Jantscher ist nicht da

Es geschah ohne Jacob Guncher. Der Veteran, der einen Wadenmuskelfaserriss hat, hat das Rennen gegen die Zeit verloren und setzt seine Behandlung zu Hause fort, vielleicht damit er am Samstag in Reed wieder eine Rolle in der Liga spielen kann. „Es war toll, Güncher als Aktiven mitzunehmen, aber seine Genesung steht im Vordergrund“, bestätigte Sturms Coach. Im Vergleich zum Wochenende steht wieder der gesperrte Innenverteidiger David Avengruber zur Verfügung, der ebenfalls in der Startelf stehen soll.

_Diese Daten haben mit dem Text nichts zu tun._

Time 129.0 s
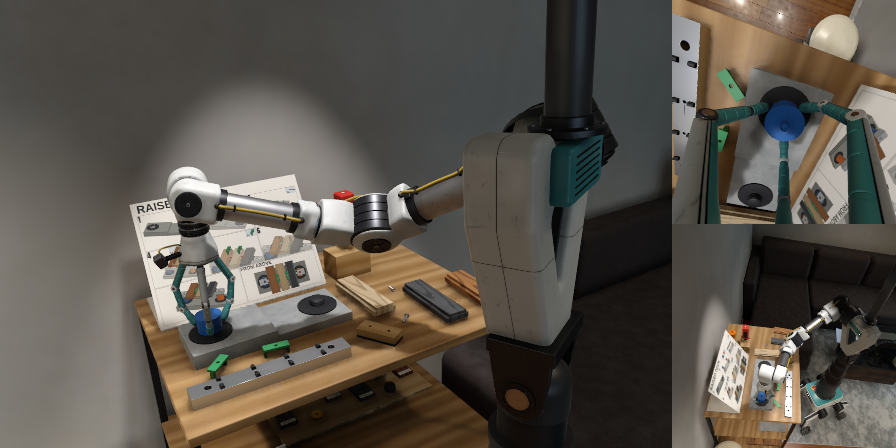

„Wir wollen gut Fußball spielen, so wie wir spielen“, sagte Ilzer. Das Wichtigste ist, den Raum klein zu halten. „Aber wir werden auch versuchen, unseren Anteil am Spiel zu nehmen und Dynamo Kyiv aus dem Rhythmus zu bringen“, sagte der 44-Jährige aus der Steiermark. “Aber es ist klar, dass wir eine heroische Leistung brauchen.”

Kiew mit vollem Fokus auf CL

Während sein Team derzeit englische Wochen verbringt, kann sich Kyiv aufgrund des nationalen Stillstands zu Hause voll und ganz auf den Europapokal konzentrieren. In der zweiten Runde besiegte Fenerbahce Istanbul. Nach einem 0:0 bei Lodz war am vergangenen Mittwoch ein 2:1-Erfolg nach Verlängerung ausschlaggebend. Auch Andreas Ceker interessierte sich für die Stände in Istanbul. Sturms Sportdirektor sagte: „Sie haben einen Kader von unglaublicher Qualität, sehr kompakt auf dem gesamten Feld und sehr körperlich stark. Das war auch ein entscheidender Faktor für unseren Aufstieg gegen Fenerbahce.“

Auch deshalb wird bisher kaum über eine Teilnahme an der „First Division“ spekuliert – Lissabons Benfica wartet womöglich noch auf das Play-off. Scheker schätzte die Situation realistisch ein: „Die Champions League ist noch weit entfernt.“ Die Mannschaft von Dynamo, trainiert vom 77-jährigen Mircea Lucescu, ist definitiv besser als Sturm. „Wir streben in Polen ein gutes Ergebnis an, das uns alle Chancen für das Rückspiel gibt“, sagte Scheker. Sturms Europapokal-Wege kreuzten sich nur einmal mit einem ukrainischen Vertreter. In den Playoffs der Europa League 2009 trennten sie sich zu Hause mit 1:1 gegen Metalist Kharkiv und gewannen dann auswärts mit 1:0.